BegFunc HasMoreRowsForward Type(*Boolean)
SetGT CustomerByName Key(CustomerByName_CMName, CustomerByName_CMCustNo)
If we were to examine the source for this routine with ILDASM, the code looks like this:
.method private hidebysig instance bool HasMoreRowsForward() cil managed
// Code size 94 (0x5e)
.locals init ( bool V_0)
IL_0001: ldfld class [ASNA.VisualRPG.Runtime]ASNA...
IL_0007: isinst Acme.Lists.CustomerByName/CustomerByName
IL_000c: ldfld class '!File_Acme.Lists'.CustomerByName_CustomerByName/RCMMastL2/Key Acme.Lists.CustomerByName/CustomerByName::KeyRCMMastL2
IL_0013: ldfld string Acme.Lists.CustomerByName::CustomerByName_CMName
IL_0018: callvirt instance void '!File_Acme.Lists'.CustomerByName_CustomerByName/RCMMastL2/Key::set_CMName(string)
IL_001f: ldfld valuetype [mscorlib]System.Decimal Acme.Lists.CustomerByName::CustomerByName_CMCustNo
IL_0024: callvirt instance void '!File_Acme.Lists'.CustomerByName_CustomerByName/RCMMastL2/Key::set_CMCustNo(valuetype [mscorlib]System.Decimal)
IL_002a: callvirt instance void [ASNA.DataGate.Client]ASNA.DataGate.Client.AdgKeyTable::set_KeyPartCount(int32)
IL_002f: ldstr "*FILE"
IL_0035: ldfld class [ASNA.VisualRPG.Runtime]ASNA.VisualRPG.Runtime.DBFile Acme.Lists.CustomerByName::CustomerByName
IL_003a: isinst Acme.Lists.CustomerByName/CustomerByName
IL_003f: ldfld class '!File_Acme.Lists'.CustomerByName_CustomerByName/RCMMastL2/Key Acme.Lists.CustomerByName/CustomerByName::KeyRCMMastL2
IL_0044: ldc.i4.s 46
IL_0046: callvirt instance void [ASNA.VisualRPG.Runtime]ASNA.VisualRPG.Runtime.DBFile::Seek(string,
IL_004c: ldfld class [ASNA.VisualRPG.Runtime]ASNA.VisualRPG.Runtime.DBFile Acme.Lists.CustomerByName::CustomerByName
IL_0051: callvirt instance bool [ASNA.VisualRPG.Runtime]ASNA.VisualRPG.Runtime.RpgFile::get_IsFound()
IL_0057: br IL_005c
} // end of method CustomerByName::HasMoreRowsForward
The lines of the code above wrap because IL lines are generally very long.

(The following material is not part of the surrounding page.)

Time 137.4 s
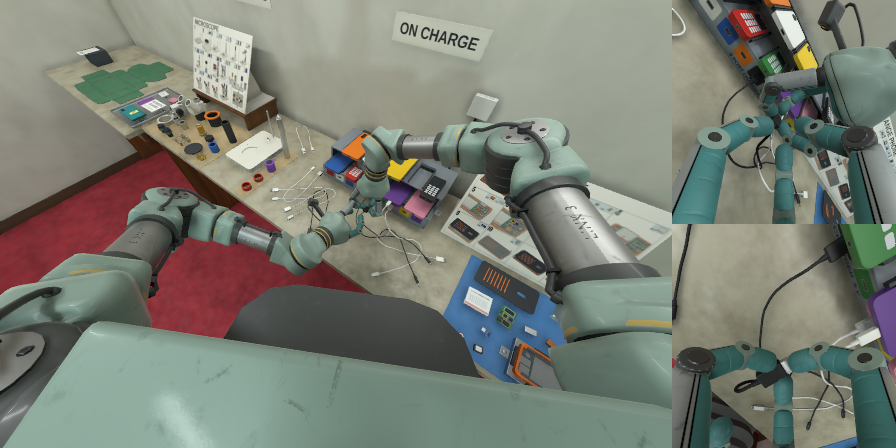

I normally try to present code online in a more formatted fashion. In the case of IL, though, I don’t think it matters. There are very few of us who can make sense out of it, formatted well or not! The interesting thing to notice is how much code got generated from our little four line AVR function. This gives you an appreciation of the abstractions provided by the AVR compiler (which we’ll reconfirm in just a moment).
ILDASM is only able to show an assembly expressed in Intermediate Language. It isn’t smart enough to walk that IL backwards to produce the AVR that created the IL. As an aside, it’s interesting to note that for as much gobbledygoop as seems to be presented with the IL rendering, a gifted IL coder can read that code as well as you or I can read AVR code. I can remember many times in the early days of .NET when one of our R&D members would spin up ILDASM to examine the IL that the AVR compiler produced. Those brainiacs can read, and make sense out of, IL in their sleep!
Because ILDASM’s feature set is limited, many alternatives have surfaced over the years. The granddaddy of them all is a product called Reflector. Lutz Roeder wrote Reflector many years ago and it was a free download. Redgate acquired Reflector two or three years ago and despite initial promises that it would continue to be freely distributed, now charges for it. .NET developers didn’t take kindly to this capitalistic move and the result is that there are now several freely available alternatives to Reflector. These include ILSpy and dotPeek, but there are many others.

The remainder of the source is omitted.